Автор книги: Лида Юсупова
Соавторы: Маргарита Меклина
Жанр:
Прочая проза
сообщить о нарушении
Текущая страница: 4 (всего у книги 10 страниц)
Наши просьбы – следы на песке. Каждый накладывает на молитву свой след. Души сожженных и заживо сброшенных в ров прорастут сквозь дерн времен и превратятся в деревья из букв. Буквы тянут руки из могилы, из молитвы к живущим. Сокращая сказанные нашими предками слова, мы укорачиваем со словами их души. Проговаривая прегрешения, мы их осязаем во рту. Осознаем НА языке. Заносимые в вотчину Ворда, они трепещут у нас на кончиках пальцев. Проступки проступают сквозь кожу. Мать как-то сказала: на тебе печати негде поставить. Я в ответ сплюнула: да на мне виден уже весь алфавит! Приехала, поцеловала в щеку, в плечо, прижалась к плечу, прости, с плеча не руби, пощади мать.
…знаешь, я хочу в Сосновку поехать, туда, где был мой детдом… посмотреть, узнаю ли тропку, выражение елей, хвойных гусениц, заусенцы осененных закатом скамеек, запрокинутую голову солнца…
Все озвученное ты исполняешь, но самое сложное – это назвать. Отсюда немота, когда неимущим не по карману своя нищета, когда жаждущие не в состоянии выплеснуть жажду, а ушибленные криками о помощи не передают свою боль. Сообщение (наземное, воздушное, электронное) между нами так совершенно, что мы сами возводим преграды, чтобы отдалить встречу с тобой. Изнывая от жары и безве(т)рия, волоча на себе крест, мы тащимся за тридевять земель к заповедным местам (святой воде, монастырям, родникам), чтобы с помощью отдаления встречи попытаться сказать тебе то, чего не можем сказать.
…Опухоль Opus Dei, вспоминая, как женщины при оргазме упоминали тебя, я понимаю, что гной – это твой гнев, онкология – онтология, рак – рачение или твое расточительство, метастазы – метания, а мое тело – инструмент разговора с тобой. Мой языческий Бог в языке, ведь как только скован язык – на теле поселяются язвы. Когда пустует мой лист, на коже появляются пустулы. Язык – мои религия и регалии, а Grammaris God. [14]
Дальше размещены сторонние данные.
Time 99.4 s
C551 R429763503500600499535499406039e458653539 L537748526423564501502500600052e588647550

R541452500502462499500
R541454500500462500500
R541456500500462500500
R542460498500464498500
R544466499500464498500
Пройти четыре ступени. Дыши глубоко и спокойно, дыши!
Марьяна дышала.
Дыши непрерывно, дыши, положи руки одна на другую, дыши.
Марьяна дышала.
Вдыхая – до десяти, выдыхая – считай до пяти.
Марьяна дышала.
Десять на пять, десять на пять, повторяй опять и опять. Пока без веры не сможешь поверить. Пока без счета не сможешь считать.
Марьяна считала.
Почувствуй, когда десять и пять. Тщетно? Попробуй опять. При вдохе держи yudu kamatz в голове.
Марьяна держала.
Выдыхаешь – heh в сердце.
Марьяна выдыхала. У нее был hehв сердце.
Вдох – yaaaa в голове.
Марьяна дышала.
Выдох – hhhh.
Марьяна дышала, жила.
Min hametzar karati Ya-H, anani bemerchav Ya-H.
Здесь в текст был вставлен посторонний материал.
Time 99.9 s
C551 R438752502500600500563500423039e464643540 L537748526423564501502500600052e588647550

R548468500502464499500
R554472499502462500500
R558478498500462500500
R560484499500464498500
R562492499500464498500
Из своей ограниченности и нужды я воззвала к Б-гу, и Б-г ответил мне необъятностью.
V
Наутро была суббота. Сын сидел в комнате и читал. «Тебе нравится?» – спросила она. «Очень!» – глаза сына блеснули. «Я чувствую, что В. похож на меня. Его наружная жесткость, неуверенность с женщинами, страсть к своему полу, его внутренние сентиментальность и стыд…» «Страсть к чему?..». – прервала Марьяна. «В твоем возрасте – а тебе столько же, сколько мне в начале первой главы – не стоит застолбляться на этих вещах. Не следует быть слишком уверенным в том, что… В общем, ни в чем». Сын прислонился спиной к книжной полке, как бы охраняя Марьяну от ее собственных книг. «Мама, можно цитату?» «Ты и есть эта цитата. Мать пишет про геев – и вот он, послушный доверчивый сын!»
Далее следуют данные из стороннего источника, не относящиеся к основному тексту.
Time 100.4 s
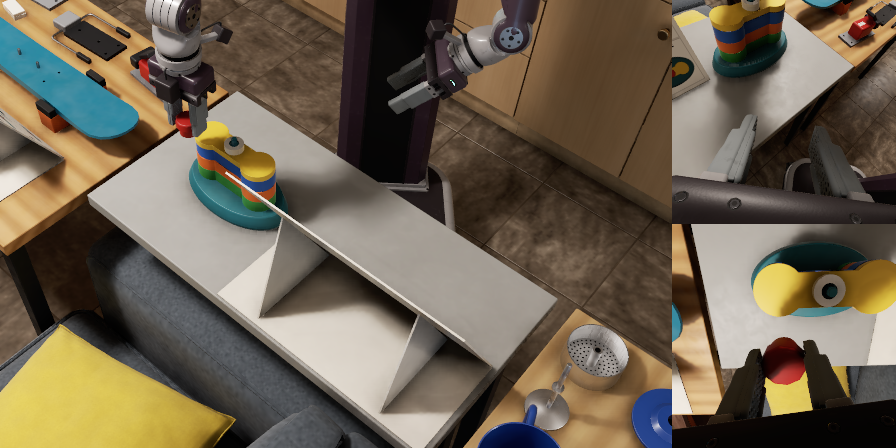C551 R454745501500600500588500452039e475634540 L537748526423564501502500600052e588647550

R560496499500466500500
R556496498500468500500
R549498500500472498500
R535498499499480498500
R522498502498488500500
Ей было приятно и сложно смотреть на него. Все: и его рот, и рост, и остроты напоминали ей В. Все: и его запрятанная в усмешку ранимость, и растерянность, и разрез глаз напоминали ей В. Все: и его любовь к точным наукам, и к застенчивым заочным знакомствам (выбирая между телефонным звонком и перепиской, останавливался всегда на втором), напоминали ей В. Все: и его уклончивость, и хрупкость ключиц, и спохватливые сполохи сентиментальности, когда он вдруг дарил ей безо всякого поводу плюшевых мишек (сам же в детстве машинкам и солдатикам предпочитал чертежи), напоминали ей В. Обобщающее местоимение «все» и было тем, чем В. на кафедре занимался – ведь он, как и Марьяна, был специалист по словам.
…Мужчины считают, что женщины холодны и, разделяя дом на мужское и женское, кладут на пол дощечки. А я вся горю! Женщина обвешивает себя гирляндами листьев в знак, что из нее капает кровь. Тогда мужчина отправляется в лес и протыкает себе нос заточенной палкой. Когда это происходит со мной, я свирепею. Мой дух – мужской дух! Мой дух – это мойу! Я хочу быть мужчиной, я хочу знать, через что проходит мужчина, я ненавижу высиживать в закутке, пока из ми кету изливается кровь! Я воин, охотник.
Я ненавижу красную боль! Я хочу вырвать свое тингу, я хочу дотрагиваться до других tingling tingu, я хочу их охранять! Я не хуже мужчин могу впихивать свои лобковые волосы в расщелину дерева, а потом изготавливать из них специальную смесь. Мужчины боятся, когда при помощи тингу женщина вырастает крупнее мужчины – она его может избить – а я ничего не боюсь. Мужчины что-то делают с флейтами, чтобы тело стало сильнее, но женщинам не положено знать этот секрет – это тайна мужчин. Поэтому, когда они разберутся, что я не мужчина… Но пусть. Мужчина теплокровен, как восходящее Солнце, женщина холодна, как Змея.
Твердое – джерунгду, мягкое – имениу, высокое – глубокое, низкое – мелкое, через парность мы познаем мир.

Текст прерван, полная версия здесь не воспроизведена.